Братья снова опасливо переглянулись: уж не повредился ли головой владыка от непосильных страданий?
— Нешто ты её ел заместо хлеба?
— Не то, сын мой духовный. Лебеда та необычайно буйно цветёт, не то что в Москве. Тьма-тьмущая пыльцы её В воздухе носится. Абы тучи в грозу, только незримые. Залетает пыльца эта мне в нутро, и у меня дых спирает, в грудях давление, носа будто и нет, ртом воздух хватаю, как рыба на песке, а облегчения всё равно нет.
— От пыльцы невидимой? Она же столь ничтожна, даже и не пыль дорожная! — никак не мог понять и поверить Семён. Да и никто из слушателей не знал, как в такое чудо верить, но возражать или сомневаться никто не смел.
— Да, дети мои духовные, много на свете есть вещей незримых, но как невидимость души не отрицает бытие её, так и цветень лебеды, сокрытая от людских очей, есть не что иное, как Божие творение. — Феогност видел в глазах слушателей сомнение и неумело скрываемое недоверие, однако прощал их великодушно, только добавил: — Храни вас Господь от эдакой напасти!

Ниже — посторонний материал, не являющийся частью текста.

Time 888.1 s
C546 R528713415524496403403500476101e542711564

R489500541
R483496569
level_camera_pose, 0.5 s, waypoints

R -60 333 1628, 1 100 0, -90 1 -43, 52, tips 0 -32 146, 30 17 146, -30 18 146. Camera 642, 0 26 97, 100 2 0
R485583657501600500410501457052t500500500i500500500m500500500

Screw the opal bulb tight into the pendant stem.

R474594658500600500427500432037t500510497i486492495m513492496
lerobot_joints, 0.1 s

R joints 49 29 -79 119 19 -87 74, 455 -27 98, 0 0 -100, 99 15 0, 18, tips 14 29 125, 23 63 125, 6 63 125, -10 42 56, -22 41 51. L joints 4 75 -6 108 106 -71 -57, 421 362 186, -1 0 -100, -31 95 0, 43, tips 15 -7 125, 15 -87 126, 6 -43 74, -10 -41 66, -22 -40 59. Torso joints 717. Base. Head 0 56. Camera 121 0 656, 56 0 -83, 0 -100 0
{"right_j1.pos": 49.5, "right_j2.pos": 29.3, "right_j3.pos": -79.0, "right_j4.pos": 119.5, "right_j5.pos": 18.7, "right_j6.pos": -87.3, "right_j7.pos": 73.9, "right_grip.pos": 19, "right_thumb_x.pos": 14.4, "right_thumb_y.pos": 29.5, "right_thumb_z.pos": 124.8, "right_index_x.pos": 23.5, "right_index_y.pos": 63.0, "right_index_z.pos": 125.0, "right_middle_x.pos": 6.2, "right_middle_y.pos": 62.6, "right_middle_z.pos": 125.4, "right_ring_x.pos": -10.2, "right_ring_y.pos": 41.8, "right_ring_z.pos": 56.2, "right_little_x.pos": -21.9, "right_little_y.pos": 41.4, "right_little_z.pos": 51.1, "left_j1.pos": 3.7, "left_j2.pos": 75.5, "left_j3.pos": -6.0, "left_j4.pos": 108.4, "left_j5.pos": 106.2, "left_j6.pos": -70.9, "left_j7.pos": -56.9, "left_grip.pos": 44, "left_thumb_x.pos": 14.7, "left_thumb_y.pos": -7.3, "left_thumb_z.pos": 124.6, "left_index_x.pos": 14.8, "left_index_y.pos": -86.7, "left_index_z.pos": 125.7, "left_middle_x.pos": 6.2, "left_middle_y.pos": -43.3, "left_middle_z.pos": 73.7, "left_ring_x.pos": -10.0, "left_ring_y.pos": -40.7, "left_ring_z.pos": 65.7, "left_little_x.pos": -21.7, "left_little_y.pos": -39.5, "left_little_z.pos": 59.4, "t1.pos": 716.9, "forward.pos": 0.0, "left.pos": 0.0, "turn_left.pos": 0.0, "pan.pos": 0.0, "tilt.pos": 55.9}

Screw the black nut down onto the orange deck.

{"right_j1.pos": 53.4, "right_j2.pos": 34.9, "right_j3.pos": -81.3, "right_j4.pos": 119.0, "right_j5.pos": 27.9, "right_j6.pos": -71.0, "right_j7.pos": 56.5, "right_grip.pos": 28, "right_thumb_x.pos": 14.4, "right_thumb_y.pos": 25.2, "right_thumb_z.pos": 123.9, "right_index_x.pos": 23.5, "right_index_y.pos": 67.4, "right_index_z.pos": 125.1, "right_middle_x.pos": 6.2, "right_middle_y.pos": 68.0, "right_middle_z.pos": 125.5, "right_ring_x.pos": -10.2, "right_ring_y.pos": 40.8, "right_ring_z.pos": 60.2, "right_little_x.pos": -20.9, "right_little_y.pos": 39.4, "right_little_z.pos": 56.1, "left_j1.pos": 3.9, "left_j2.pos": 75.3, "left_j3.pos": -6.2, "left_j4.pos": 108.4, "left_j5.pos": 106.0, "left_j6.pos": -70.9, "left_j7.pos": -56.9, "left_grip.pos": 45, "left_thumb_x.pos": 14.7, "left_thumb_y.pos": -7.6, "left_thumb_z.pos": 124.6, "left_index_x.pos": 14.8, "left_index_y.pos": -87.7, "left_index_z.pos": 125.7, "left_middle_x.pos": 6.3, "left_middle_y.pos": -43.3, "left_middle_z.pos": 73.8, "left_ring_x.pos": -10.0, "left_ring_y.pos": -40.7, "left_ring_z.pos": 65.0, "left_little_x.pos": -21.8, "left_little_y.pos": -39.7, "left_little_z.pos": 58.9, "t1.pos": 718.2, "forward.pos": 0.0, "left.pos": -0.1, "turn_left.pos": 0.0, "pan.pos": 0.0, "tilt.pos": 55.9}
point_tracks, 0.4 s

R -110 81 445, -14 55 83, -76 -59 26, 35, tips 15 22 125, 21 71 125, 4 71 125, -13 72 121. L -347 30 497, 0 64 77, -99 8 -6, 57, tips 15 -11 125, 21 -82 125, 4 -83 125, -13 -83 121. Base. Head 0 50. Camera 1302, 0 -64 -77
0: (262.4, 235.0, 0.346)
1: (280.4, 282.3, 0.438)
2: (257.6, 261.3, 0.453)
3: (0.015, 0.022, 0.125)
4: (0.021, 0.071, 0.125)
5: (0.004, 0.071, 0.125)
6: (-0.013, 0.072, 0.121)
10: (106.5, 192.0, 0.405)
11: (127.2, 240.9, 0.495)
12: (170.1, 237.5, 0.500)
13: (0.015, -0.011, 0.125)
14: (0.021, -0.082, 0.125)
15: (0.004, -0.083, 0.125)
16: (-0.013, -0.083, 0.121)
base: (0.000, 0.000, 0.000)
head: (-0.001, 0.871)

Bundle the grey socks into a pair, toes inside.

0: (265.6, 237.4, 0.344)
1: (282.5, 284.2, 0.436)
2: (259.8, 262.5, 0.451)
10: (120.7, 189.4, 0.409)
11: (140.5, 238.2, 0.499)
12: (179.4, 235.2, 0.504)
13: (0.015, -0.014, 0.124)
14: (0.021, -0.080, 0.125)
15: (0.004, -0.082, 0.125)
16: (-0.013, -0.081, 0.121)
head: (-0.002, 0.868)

Несмотря на физическую умученность, Феогност не выглядел сломленным и подавленным. В больших карих глазах его можно было заметить победительное мерцание, говорил он негромко, но с величавым достоинством, двигался степенно, без суетности. Феогност не мог предвидеть, что через несколько столетий христиане причислят его к лику святых как пострадавшего за православную веру мученика, он только знал, что ценой перенесённых страданий не просто спас Русскую Церковь от поборов и полётной разорительной дани, но защитил от иноверцев и язычников высокую правоту учения Христа.
Причастившись и получив благословение владыки Феогноста, братья великого князя со своими боярами и челядью отправились в свои уделы: Ивану по Смоленской дороге до Звенигорода предстояло проехать пятьдесят вёрст, Андрею по Переславскому пути до Радонежа — сорок шесть.